Di sebuah counter telor supermarket, saya mendengar percakapan menarik antara seorang anak --sekitar 7 tahun dengan ibunya. Rupanya anak itu tertarik dengan beberapa bungkus telor rusak (retak-retak dan berlubang) yang tetap diberi label diskon, dengan harga jauh lebih murah dari harga standar.
"Ini masih dijual Ma?"
"Iya."
"Kok?" anak itu heran, "Siapa yang mau beli telor rusak begini?!"
"Adalah .." jawab sang Mama sambil tetap memilih-milih telor dan memasukkannya ke dalam kantung plastik.

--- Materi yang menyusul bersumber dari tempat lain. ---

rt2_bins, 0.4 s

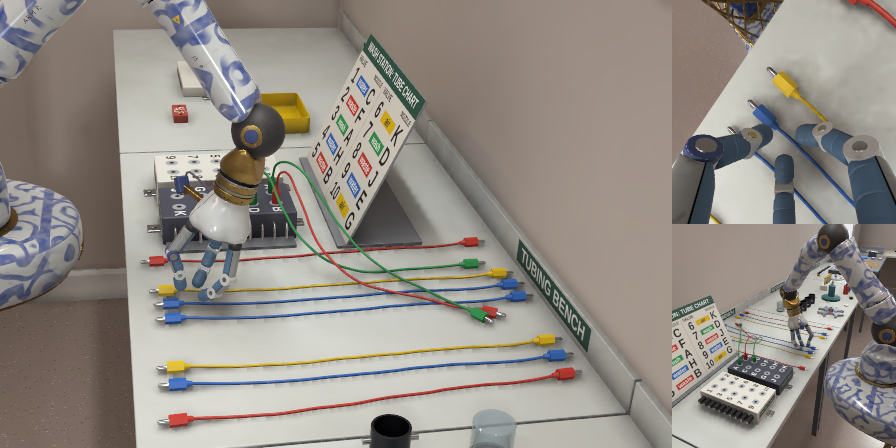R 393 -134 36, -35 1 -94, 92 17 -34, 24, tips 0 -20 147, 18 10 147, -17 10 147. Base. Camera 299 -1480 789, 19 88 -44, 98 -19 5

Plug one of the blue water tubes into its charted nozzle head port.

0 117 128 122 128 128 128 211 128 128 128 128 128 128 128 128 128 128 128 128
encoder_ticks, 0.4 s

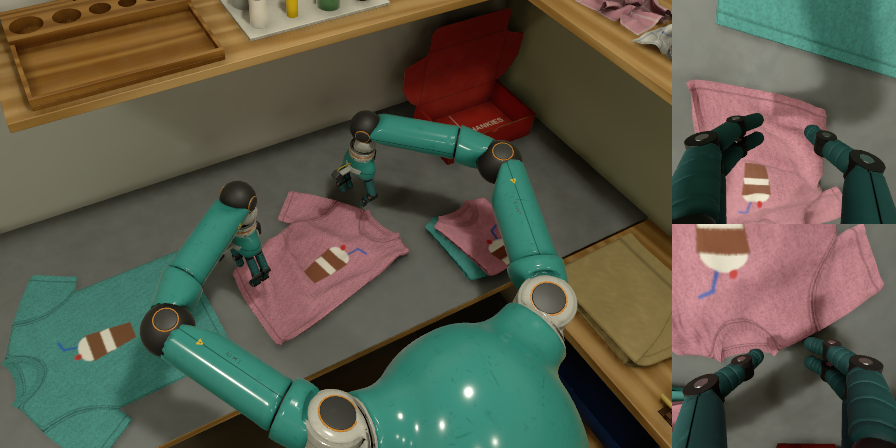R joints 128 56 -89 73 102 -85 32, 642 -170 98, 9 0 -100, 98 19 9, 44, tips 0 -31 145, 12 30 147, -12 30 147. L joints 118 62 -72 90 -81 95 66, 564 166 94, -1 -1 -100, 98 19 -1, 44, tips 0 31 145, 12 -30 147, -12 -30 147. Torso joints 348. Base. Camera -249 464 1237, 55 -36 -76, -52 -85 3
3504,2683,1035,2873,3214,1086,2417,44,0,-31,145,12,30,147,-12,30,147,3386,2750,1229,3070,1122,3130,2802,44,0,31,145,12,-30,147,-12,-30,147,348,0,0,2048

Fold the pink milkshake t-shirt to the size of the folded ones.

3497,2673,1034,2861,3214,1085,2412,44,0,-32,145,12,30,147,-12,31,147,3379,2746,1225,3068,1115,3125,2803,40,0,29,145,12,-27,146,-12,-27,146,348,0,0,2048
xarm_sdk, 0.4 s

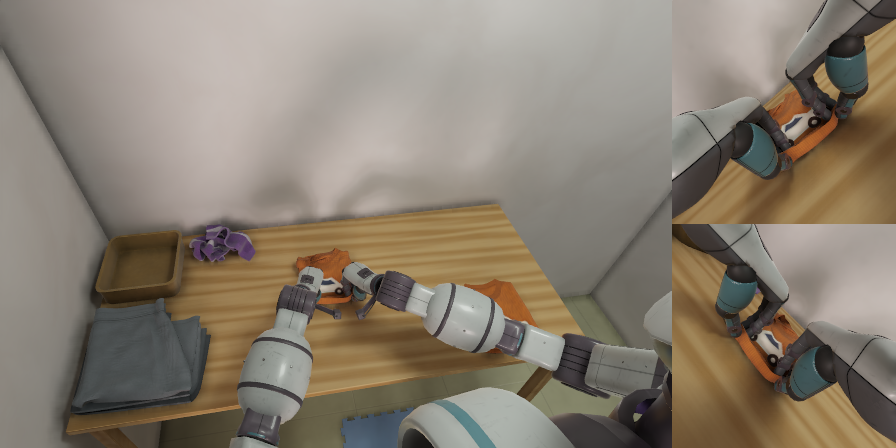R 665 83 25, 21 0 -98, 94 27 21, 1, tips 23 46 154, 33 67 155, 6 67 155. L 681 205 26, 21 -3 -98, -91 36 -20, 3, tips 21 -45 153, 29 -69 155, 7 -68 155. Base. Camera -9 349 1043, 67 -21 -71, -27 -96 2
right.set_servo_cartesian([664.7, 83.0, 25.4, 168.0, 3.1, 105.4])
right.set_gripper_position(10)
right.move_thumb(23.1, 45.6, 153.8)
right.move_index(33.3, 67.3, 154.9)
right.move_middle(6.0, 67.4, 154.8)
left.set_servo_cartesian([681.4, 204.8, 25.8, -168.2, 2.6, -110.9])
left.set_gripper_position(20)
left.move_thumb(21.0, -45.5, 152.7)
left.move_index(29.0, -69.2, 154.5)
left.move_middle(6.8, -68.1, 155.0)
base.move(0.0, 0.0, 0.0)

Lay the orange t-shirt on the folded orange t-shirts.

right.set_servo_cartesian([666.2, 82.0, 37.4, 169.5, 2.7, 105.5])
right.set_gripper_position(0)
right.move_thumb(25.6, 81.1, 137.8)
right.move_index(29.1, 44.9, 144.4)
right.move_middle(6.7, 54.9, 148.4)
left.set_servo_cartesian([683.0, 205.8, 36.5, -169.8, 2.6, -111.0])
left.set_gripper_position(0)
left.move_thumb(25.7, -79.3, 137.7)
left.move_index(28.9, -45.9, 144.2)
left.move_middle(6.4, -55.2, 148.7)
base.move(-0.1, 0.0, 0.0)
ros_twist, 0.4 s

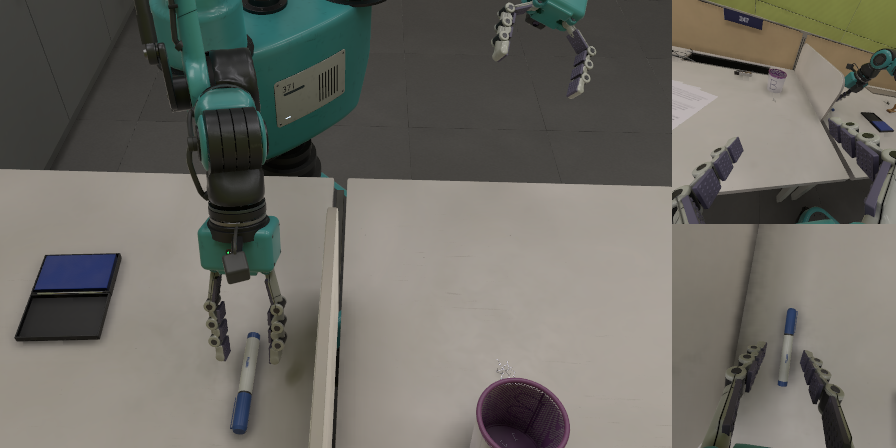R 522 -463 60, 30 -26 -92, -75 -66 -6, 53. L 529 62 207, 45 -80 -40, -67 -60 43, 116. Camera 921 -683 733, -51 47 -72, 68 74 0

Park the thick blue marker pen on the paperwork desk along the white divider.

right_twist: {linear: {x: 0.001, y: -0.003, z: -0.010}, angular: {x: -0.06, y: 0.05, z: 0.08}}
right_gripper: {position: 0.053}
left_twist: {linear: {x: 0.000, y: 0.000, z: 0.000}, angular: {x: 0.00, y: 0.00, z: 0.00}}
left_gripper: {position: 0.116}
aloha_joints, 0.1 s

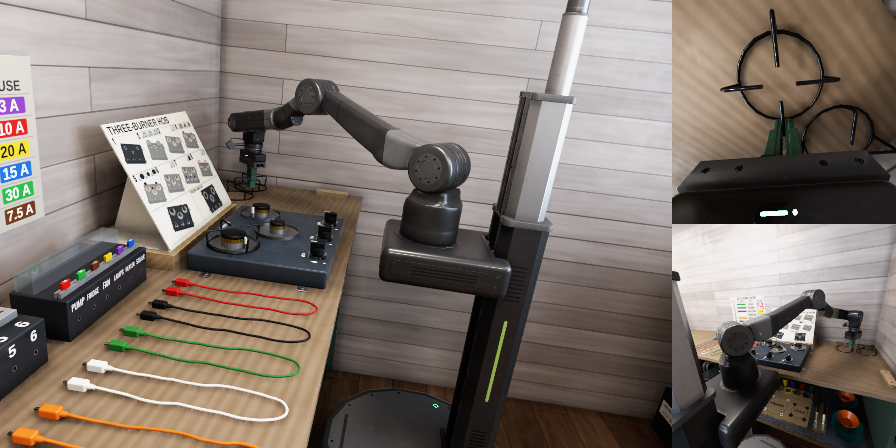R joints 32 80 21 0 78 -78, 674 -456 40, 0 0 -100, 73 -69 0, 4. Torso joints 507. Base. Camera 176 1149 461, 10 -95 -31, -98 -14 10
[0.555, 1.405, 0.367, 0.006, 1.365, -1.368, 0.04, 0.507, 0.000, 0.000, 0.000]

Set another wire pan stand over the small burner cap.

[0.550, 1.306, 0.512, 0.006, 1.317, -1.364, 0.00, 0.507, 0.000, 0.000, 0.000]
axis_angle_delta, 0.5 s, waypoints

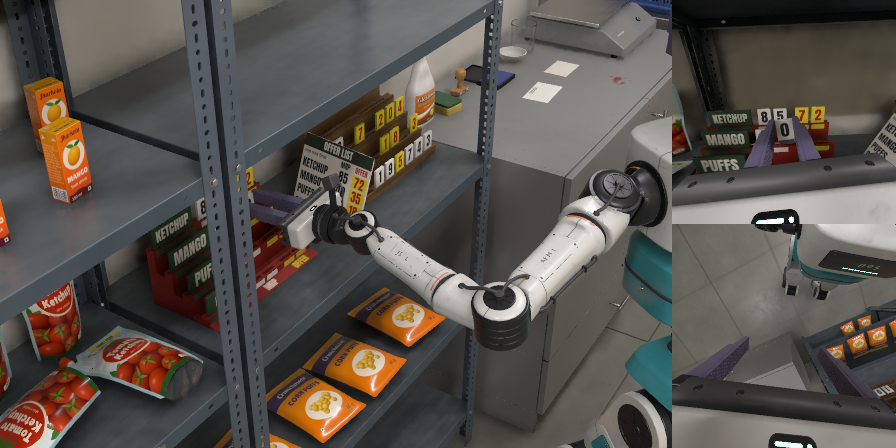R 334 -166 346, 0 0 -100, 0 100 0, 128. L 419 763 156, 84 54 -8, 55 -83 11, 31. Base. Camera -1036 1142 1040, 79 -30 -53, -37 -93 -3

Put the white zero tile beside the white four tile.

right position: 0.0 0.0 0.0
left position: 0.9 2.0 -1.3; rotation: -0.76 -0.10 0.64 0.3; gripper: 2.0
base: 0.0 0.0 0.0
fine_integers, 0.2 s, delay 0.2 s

"Bukannya kuman bisa masuk?"
Sang ibu tidak menjawab. Sang Anak tetap terbengong-bengong.
Saya sebenarnya terusik dan tergerak untuk bisa bercakap-cakap dengannya soal telor rusak itu. Tapi saya menahan diri. Anak itu barangkali masih terlalu muda untuk memahami bahwa di negeri ini, tingkat toleransi sedemikian tinggi, sehingga kadang kebablasen. Telur rusak yang seharusnya dibuang --sesuai standar kualitas produk makanan-- masih juga dibungkus manis dan dijual! Tidak apa-apa kok, isinya masih bagus, cuma kulitnya aja yang retak-retak, begitu barangkali manajer supermarket itu berkilah.
Mentalitas toleransi negatif seperti ini yang sayangnya justru bertumbuh subur di negeri ini. Terlebih kata-kata "Sayang kan, masih bisa dimanfaatkan oleh mereka yang membutuhkanya ... " justru memberikan konformitas yang manjur. Beda antara toleransi negatif atau sikap permisive dengan spirit untuk "membantu" mereka yang membutuhkan menjadi kabur. Bukankah produk keramik reject (cacat produksi) juga masih dijual dengan istilah KW2? Bukankan produk garmen yang sama juga dijual dengan label keren "sisa export"? Dalam hal dua kasus ini, kita tidak melihat dengan jelas, apakah original spirit dari si pengusaha adalah: (1) untuk membantu masyarakat menengah ke bawah; atau (2) justru merupakan bussiness opportunity bagi pengusahanya untuk menekan kerugian. Sayangnya masyarakat juga sudah terlanjur menerima situasi-situasi semacam ini. Karena butuh atau memang perwujudan toleransi cuek bebek?
Bersikap toleran atas sesuatu yang baik itu harus. Toleran terhadap hal yang negaitf, jangan. Toleran bukan berarti permisive. Mentalitas permisif sedikit demi sedikit akan menghancurkan kita bersama.